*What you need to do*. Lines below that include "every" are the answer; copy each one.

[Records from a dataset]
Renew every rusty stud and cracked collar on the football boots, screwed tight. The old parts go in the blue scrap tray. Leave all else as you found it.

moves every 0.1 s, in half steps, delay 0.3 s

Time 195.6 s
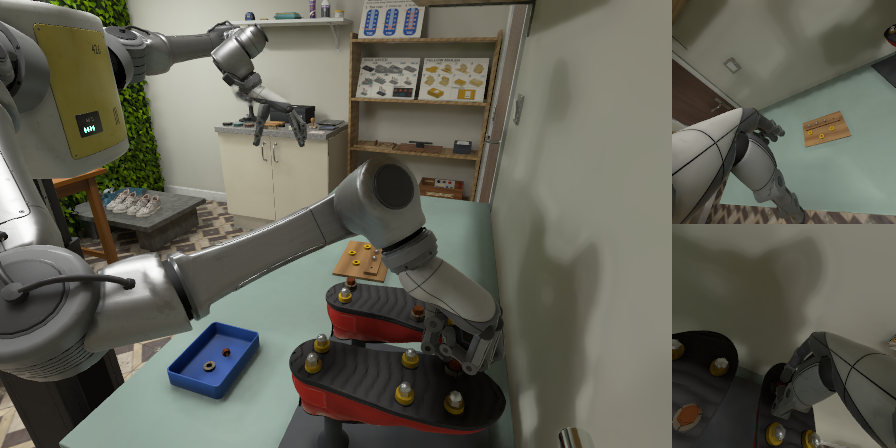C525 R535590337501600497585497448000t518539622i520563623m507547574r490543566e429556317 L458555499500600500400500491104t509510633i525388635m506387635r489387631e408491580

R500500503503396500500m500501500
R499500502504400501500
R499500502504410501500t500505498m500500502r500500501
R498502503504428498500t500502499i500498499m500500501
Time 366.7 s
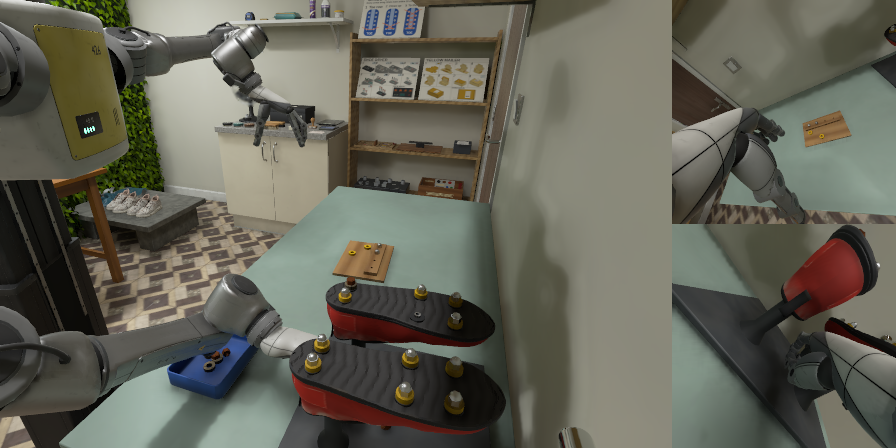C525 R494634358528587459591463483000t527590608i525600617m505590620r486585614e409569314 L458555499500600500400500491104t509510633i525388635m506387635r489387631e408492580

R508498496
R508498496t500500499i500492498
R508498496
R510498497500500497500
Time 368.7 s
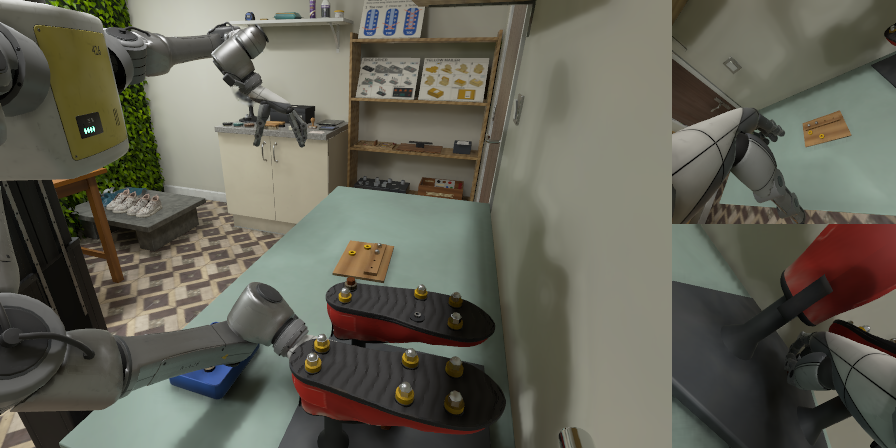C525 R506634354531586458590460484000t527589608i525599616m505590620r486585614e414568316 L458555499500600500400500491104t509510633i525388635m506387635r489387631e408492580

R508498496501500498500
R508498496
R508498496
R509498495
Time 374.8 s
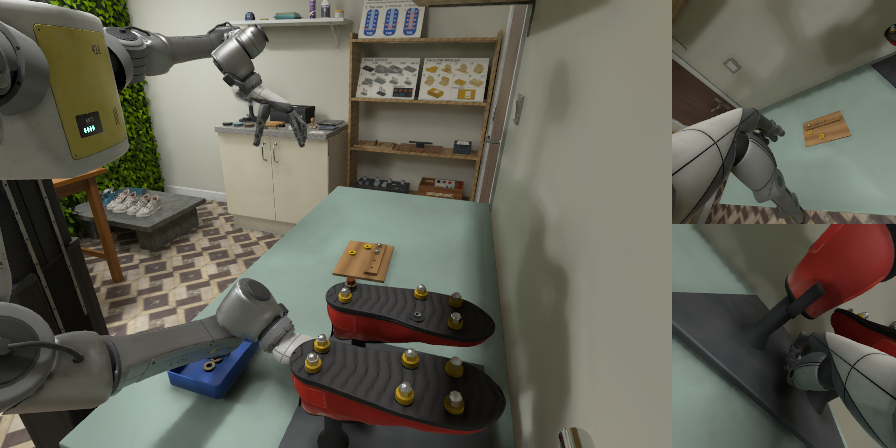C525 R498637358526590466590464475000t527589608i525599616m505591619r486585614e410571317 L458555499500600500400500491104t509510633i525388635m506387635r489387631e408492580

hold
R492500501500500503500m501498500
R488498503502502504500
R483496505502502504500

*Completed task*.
Renew every rusty stud and cracked collar on the football boots, screwed tight. The old parts go in the blue scrap tray. Leave all else as you found it.
moves every 0.1 s, in half steps, delay 0.3 s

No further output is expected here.